Ezra Pound -convertido en una suerte de mentor, agente y buscador de fondos para el poeta norteamericano transterradoÊen Europa- desempeñó un papel capital en la conformación final de He Do the Police in Many Voices (en alusión a Dickens), como originalmente se titulaba. Pound consiguió que la música de Eliot se impusiera por encima del virtuosismo mimético. Eliminó los pastiches superfluos, las piezas dramáticas innecesarias (como el trozo misógino tipo siglo XVIII que iniciaba el poema) y el epígrafe de El corazón de las tinieblas. Logró sugerir unidad en un texto que parecía secundar el principio de la discontinuidad y la fragmentación. Todo esto no se haría evidente sino hasta la edición facsimilar de La tierra baldía, dada a la luz por la viuda (y segunda esposa y antes secretaria) de Eliot, Valerie, en 1971.

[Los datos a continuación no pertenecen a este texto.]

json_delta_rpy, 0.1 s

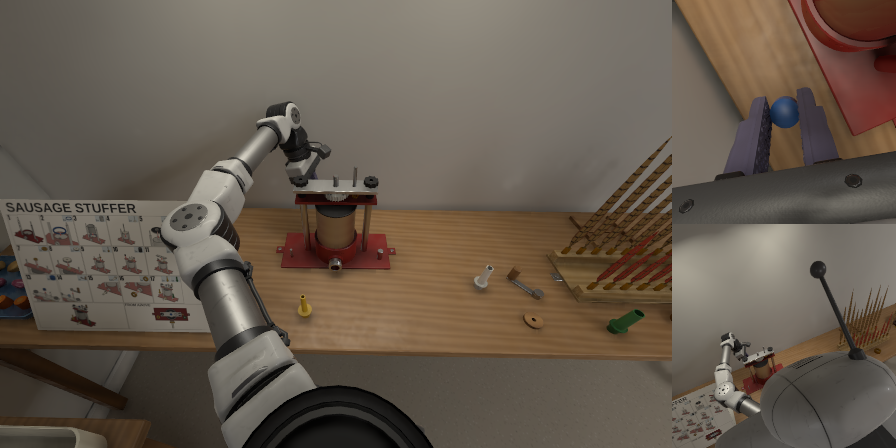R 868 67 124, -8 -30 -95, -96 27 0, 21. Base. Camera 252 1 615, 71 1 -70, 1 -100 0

Todavía en enero, Eliot dudaba y pedía consejo sobre si debía colocar ``Gerontion'' como prólogo o quitar la sección de Phlebas, el marino ahogado, la elegía que compone la parte IV, ``Death by Water''. Aún en vísperas de su aparición en el número inicial de Criterion de octubre de 1922, Eliot se preguntaba si sería conveniente publicarlo en dos entregas de la revista, a lo que Pound se opuso de manera rotunda. Al mostrar estas dudas, tal vez Eliot no se percataba de la organicidad subyacente a sus cinco divisiones, y menos del revuelo que vendría después y que provocaría que lo tildaran de plagiario e hipercerebral.

Pasaron diez años antes de que aparecieran los textos críticos que hicieron justicia a la complejidad de The Waste Land. Entre éstos destacan dos, que han corrido con distinta suerte. En New Bearings in English Poetry (1932), F.R. Leavis hizo una acalorada defensa de la poesía eliotiana. Leavis era pródigo en citas, redundante en la necesidad de definir criterios, pero poco penetrante en el quehacer crítico. Mucho más sugestivo y ambicioso fue Axel's Castle (1931). En este libro, Edmund Wilson trataba de explicarse la literatura moderna como la convergencia, llevada a sus últimas consecuencias, del simbolismo y el naturalismo. El primero da cuenta del hermetismo y el escape hacia un mundo de símbolos privados. El segundo refleja lo escuálido y lo sórdido del escenario urbano en muchas obras de este siglo. Con gran seguridad en sus apreciaciones, Wilson identificó la influencia de Laforgue en las primeras composiciones de Eliot, los contornos generales, tanto míticos como escriturales, de La tierra baldía, con su traza y orientación dramática, así como el ``temor a la vida'' que colocaba a Eliot, al lado de James o Hawthorne, en la tradición puritana de Nueva Inglaterra.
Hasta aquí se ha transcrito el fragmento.